Apple is a litigious company, most famously for its multi-billion dollar patent crusade against Samsung. The Cupertino company has a more quixotic legal battle going on against its competitors, however, that has also become a bit of a war against the English language. Since last year, Apple lawyers have been arguing that “App Store” is a trademarked phrase, and it has the right to stop others from using similar phrases. That includes Amazon, which was sued by Apple in March 2011, shortly after it opened the Amazon Appstore for Android.
Now, some of those issues are finally coming to a head in public. At a hearing today in an Oakland federal court, it became clear that while Apple may have a lot of fury and passion behind this lawsuit, it has run into trouble in the form of a very skeptical judge. US District Judge Phyllis Hamilton showed great doubt that Apple will be able to prove that consumers were confused or deceived by Amazon’s use of the word “Appstore.” At this point, it’s somewhat remarkable that the company hasn’t dropped this suit, since Hamilton indicated a year ago that she was unimpressed by Apple’s arguments and denied a preliminary injunction.
“Forstall’s name is on 166 pending patent applications. That’s more than anyone at the company, according to data from investment bank MDB Capital.”

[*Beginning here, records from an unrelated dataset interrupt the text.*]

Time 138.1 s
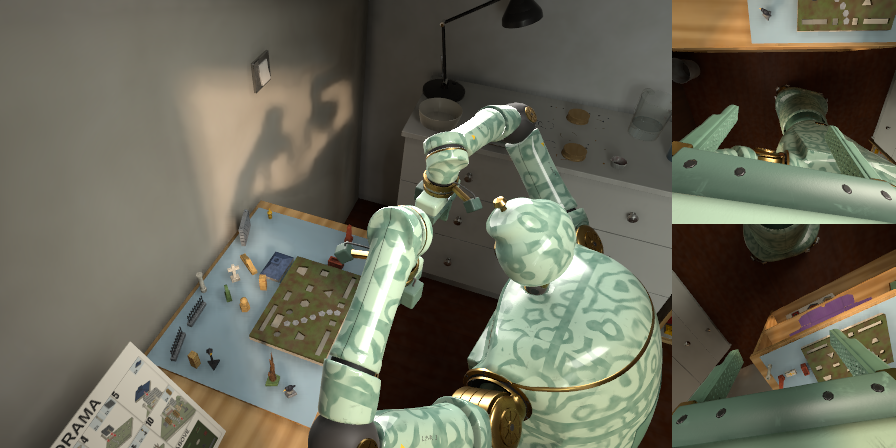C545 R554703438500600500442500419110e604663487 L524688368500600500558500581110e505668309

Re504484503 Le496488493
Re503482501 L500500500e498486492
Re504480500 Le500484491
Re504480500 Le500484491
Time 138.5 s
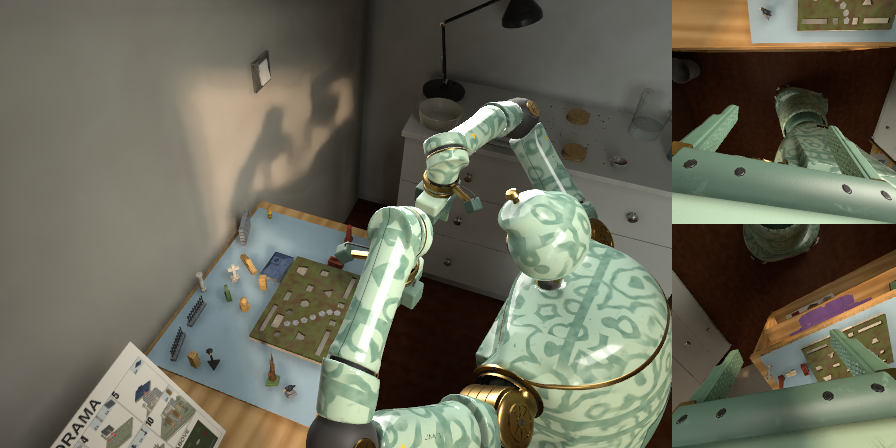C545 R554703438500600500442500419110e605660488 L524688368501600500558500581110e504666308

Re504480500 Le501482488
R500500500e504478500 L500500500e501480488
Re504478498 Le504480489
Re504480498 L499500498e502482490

Those patents have been used against companies like Samsung, usually in vain. Apple is getting told off by judges who accuse the company of breach of order. To quote: “Apple tried to argue that it would take 14 days to post an updated notice on its website, but the request was shot down. In fact, Judge Jacob made it clear that Apple’s actions are beginning to make him testy.”
Last week we noted that Apple had put up a rather petulant non-apology apology in response to the UK court order requiring it to advertise to the world that Samsung didn’t copy Apple in making its devices. Many people wondered how the court would react to Apple’s attempt… and the answer is that the court is not pleased (and is further displeased by Apple’s claim that it needs two weeks to come up with something better)…

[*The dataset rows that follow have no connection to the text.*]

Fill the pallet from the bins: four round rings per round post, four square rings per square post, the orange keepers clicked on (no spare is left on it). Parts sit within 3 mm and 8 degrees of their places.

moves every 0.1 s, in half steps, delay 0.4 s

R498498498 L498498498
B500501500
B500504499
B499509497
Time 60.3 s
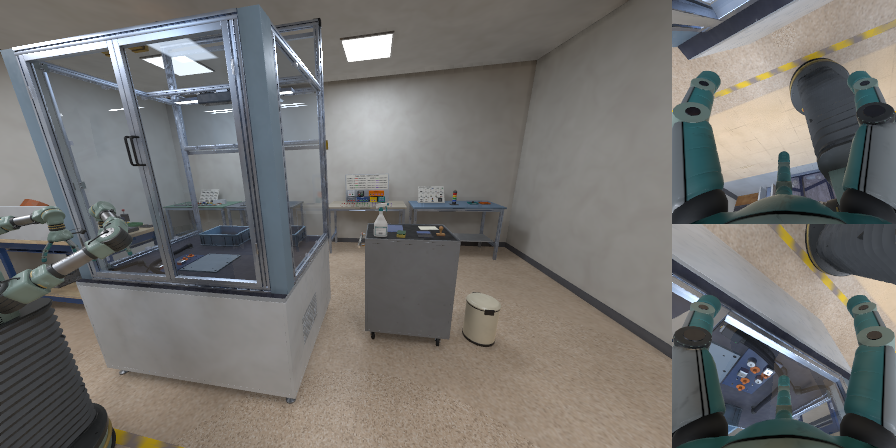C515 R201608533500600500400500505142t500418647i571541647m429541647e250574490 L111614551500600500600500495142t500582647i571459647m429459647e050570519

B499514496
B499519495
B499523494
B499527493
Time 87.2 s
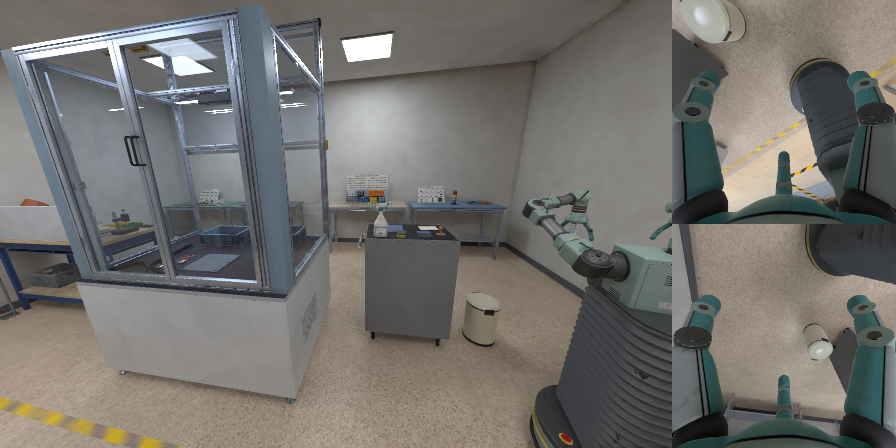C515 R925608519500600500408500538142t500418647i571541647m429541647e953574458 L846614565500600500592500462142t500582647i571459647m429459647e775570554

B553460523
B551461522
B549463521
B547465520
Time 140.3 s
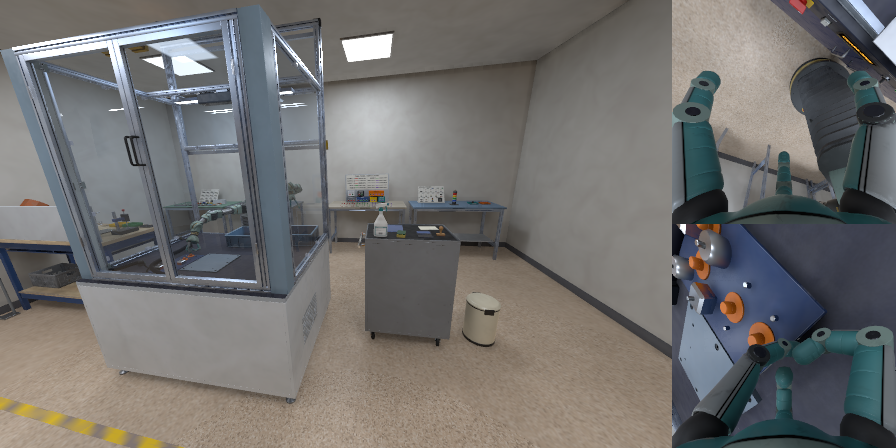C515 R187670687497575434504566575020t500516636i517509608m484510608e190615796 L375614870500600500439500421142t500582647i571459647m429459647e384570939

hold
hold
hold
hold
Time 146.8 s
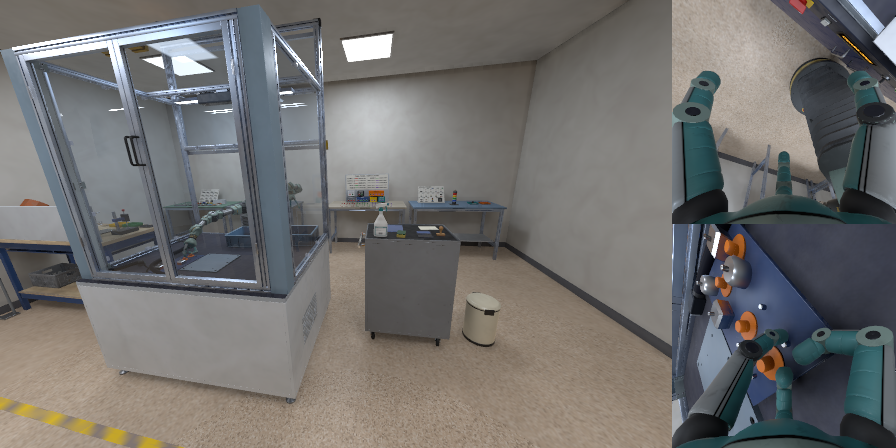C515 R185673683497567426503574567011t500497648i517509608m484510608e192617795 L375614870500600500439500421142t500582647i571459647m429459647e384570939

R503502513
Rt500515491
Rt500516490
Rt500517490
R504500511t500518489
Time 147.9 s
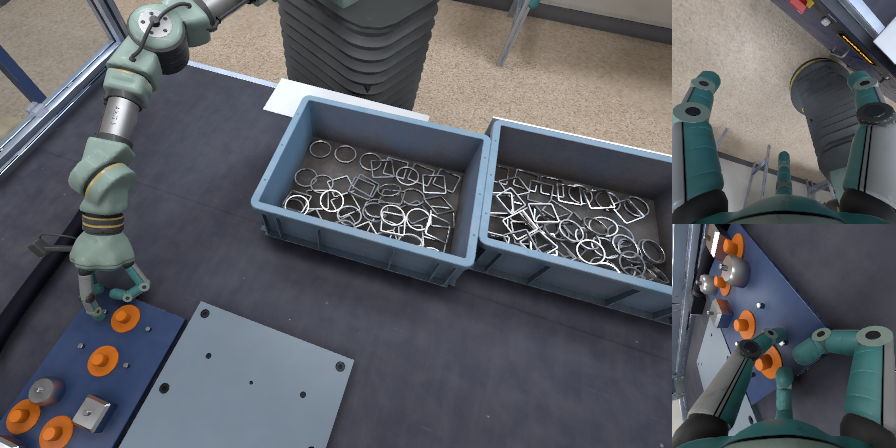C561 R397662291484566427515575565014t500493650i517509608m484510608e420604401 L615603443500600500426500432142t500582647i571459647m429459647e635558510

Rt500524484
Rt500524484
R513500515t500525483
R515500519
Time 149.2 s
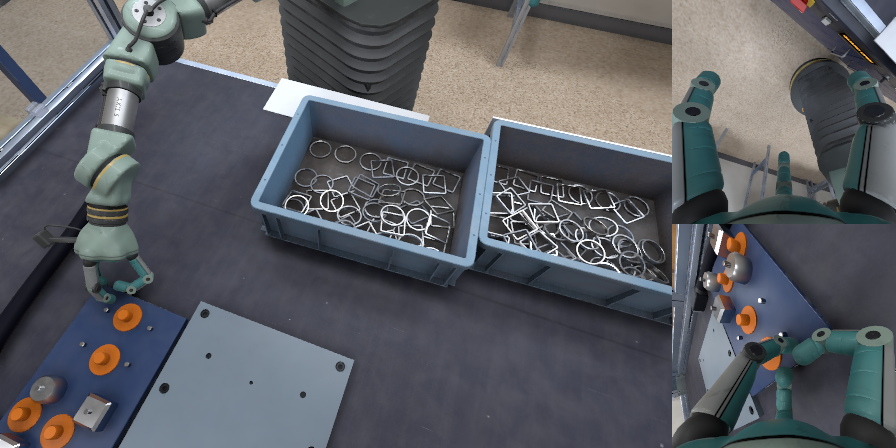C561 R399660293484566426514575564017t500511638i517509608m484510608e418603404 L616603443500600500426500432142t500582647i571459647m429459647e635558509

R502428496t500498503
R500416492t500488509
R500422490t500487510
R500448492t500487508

Pamela Jones says that Apple must go further than before:
There are consequences now that are worse than before. Apple tried to argue that they followed the letter of the law in the original notice, as does Patently Apple. But there is something called the spirit of the law too, and if you follow one and thumb your nose at the other, things can go wrong, because people notice. Judges are not stupid. Not that I believe what Apple did obeyed the letter of the law either. Nor did the judge in the UK.
It’s never all right to show disrespect to a court of law, and lawyers above all others should take the lead in demonstrating that respect. The rule of law actually depends on it, which is another way of saying that civilization itself depends on it. Otherwise, it’s back to pistols at dawn, or worse.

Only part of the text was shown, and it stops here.